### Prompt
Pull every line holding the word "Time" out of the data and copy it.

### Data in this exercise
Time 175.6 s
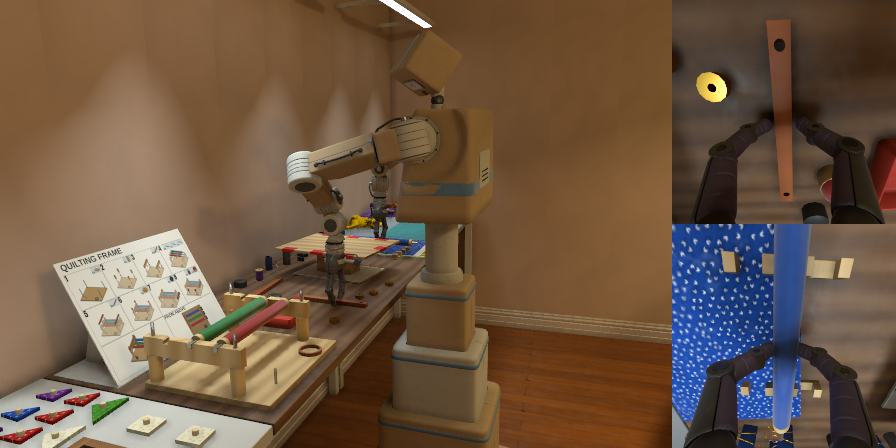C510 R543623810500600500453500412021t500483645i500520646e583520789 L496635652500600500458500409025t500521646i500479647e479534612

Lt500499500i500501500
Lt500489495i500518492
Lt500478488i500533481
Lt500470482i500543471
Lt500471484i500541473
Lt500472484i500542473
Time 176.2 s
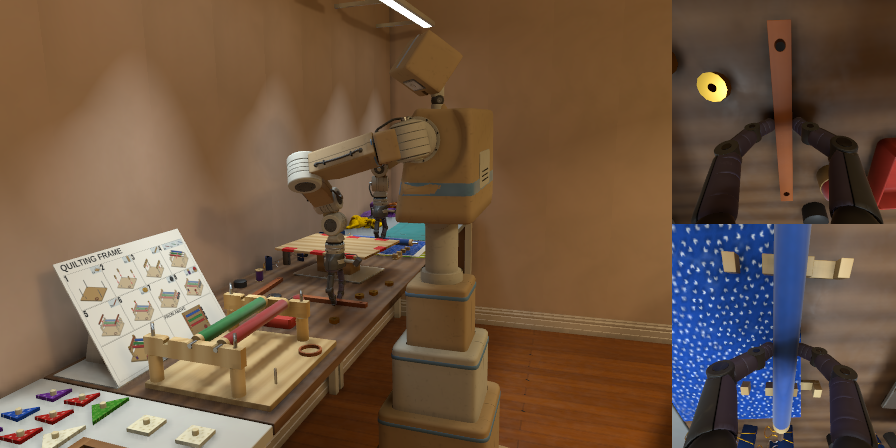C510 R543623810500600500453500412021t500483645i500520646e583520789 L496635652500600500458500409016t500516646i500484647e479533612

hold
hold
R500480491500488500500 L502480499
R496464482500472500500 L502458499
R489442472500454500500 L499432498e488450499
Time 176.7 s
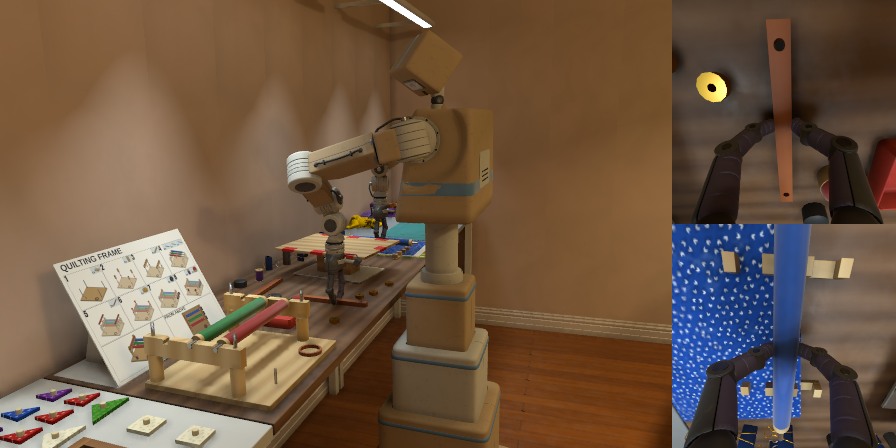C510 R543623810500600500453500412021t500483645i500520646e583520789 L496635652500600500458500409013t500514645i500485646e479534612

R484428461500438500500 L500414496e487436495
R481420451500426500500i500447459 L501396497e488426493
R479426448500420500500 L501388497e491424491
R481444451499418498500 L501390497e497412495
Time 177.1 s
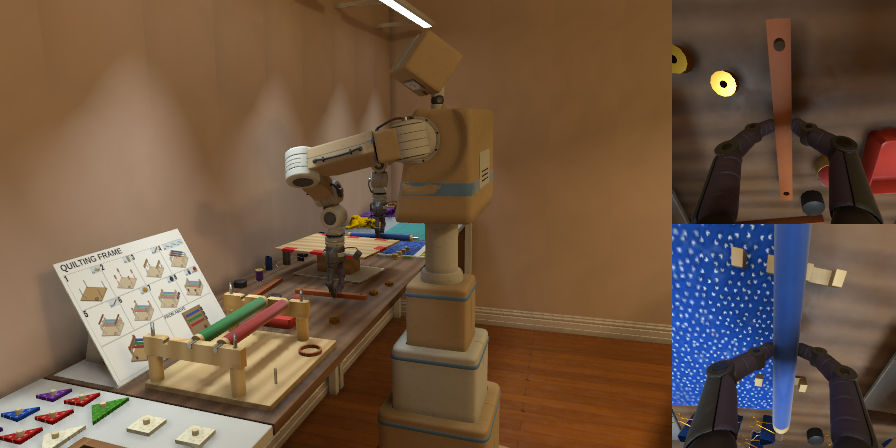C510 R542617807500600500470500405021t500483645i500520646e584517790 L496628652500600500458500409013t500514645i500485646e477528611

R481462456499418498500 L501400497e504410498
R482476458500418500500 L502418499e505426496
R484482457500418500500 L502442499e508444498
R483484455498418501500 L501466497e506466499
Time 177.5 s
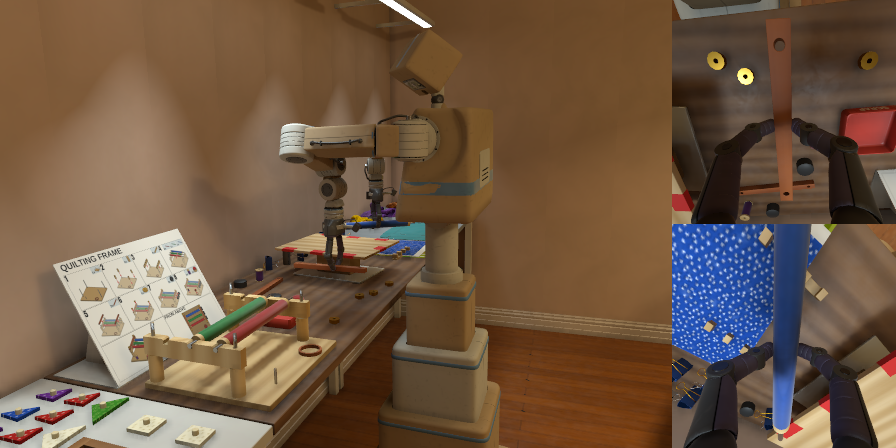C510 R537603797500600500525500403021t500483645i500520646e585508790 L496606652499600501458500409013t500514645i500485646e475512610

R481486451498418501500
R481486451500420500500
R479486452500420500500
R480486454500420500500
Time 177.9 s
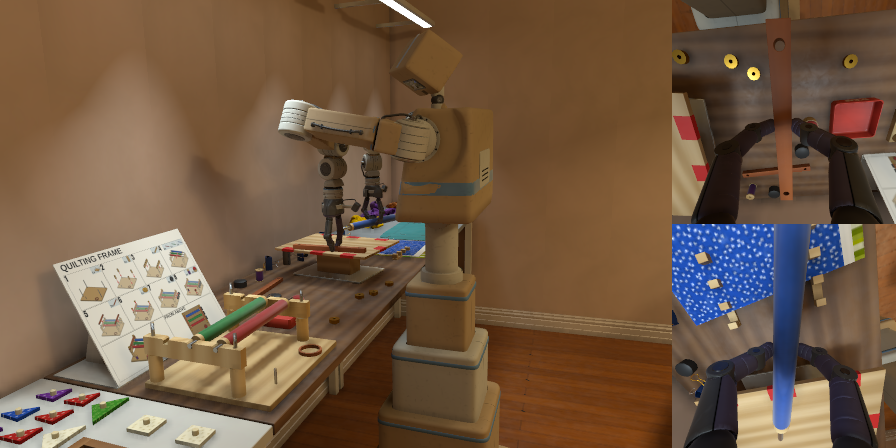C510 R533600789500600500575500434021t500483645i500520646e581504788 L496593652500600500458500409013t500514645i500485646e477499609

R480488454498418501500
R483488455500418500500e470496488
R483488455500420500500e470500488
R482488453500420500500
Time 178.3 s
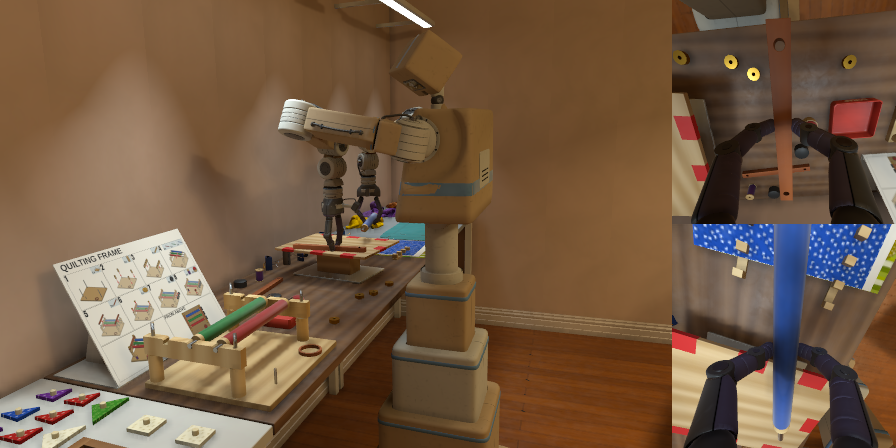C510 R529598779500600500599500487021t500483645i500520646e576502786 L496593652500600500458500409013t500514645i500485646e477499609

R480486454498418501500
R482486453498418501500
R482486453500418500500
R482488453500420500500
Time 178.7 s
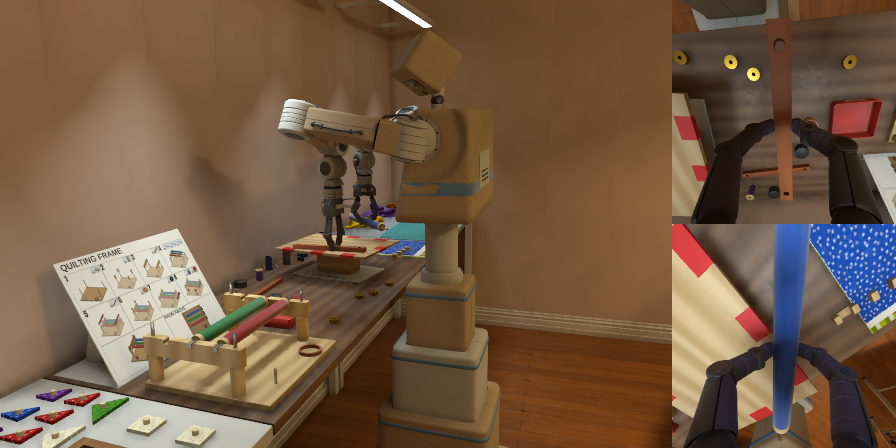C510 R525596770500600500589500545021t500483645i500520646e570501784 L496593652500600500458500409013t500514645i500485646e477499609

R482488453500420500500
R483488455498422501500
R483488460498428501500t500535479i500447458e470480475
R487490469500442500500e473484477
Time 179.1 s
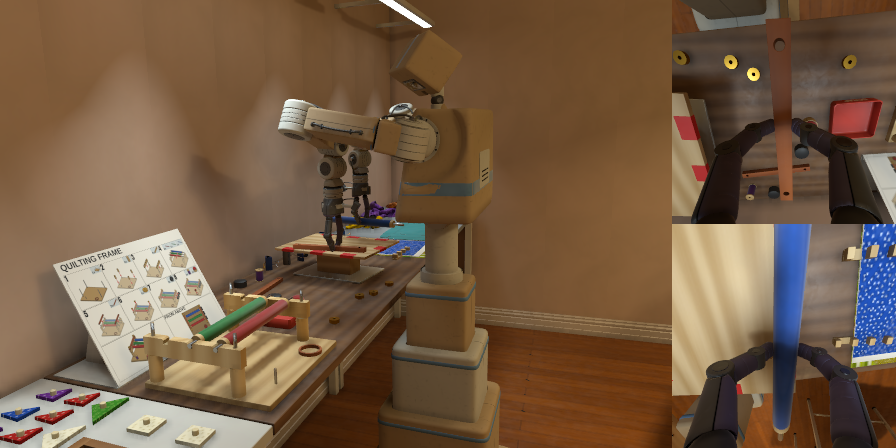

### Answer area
Time 175.6 s
Time 176.2 s
Time 176.7 s
Time 177.1 s
Time 177.5 s
Time 177.9 s
Time 178.3 s
Time 178.7 s
Time 179.1 s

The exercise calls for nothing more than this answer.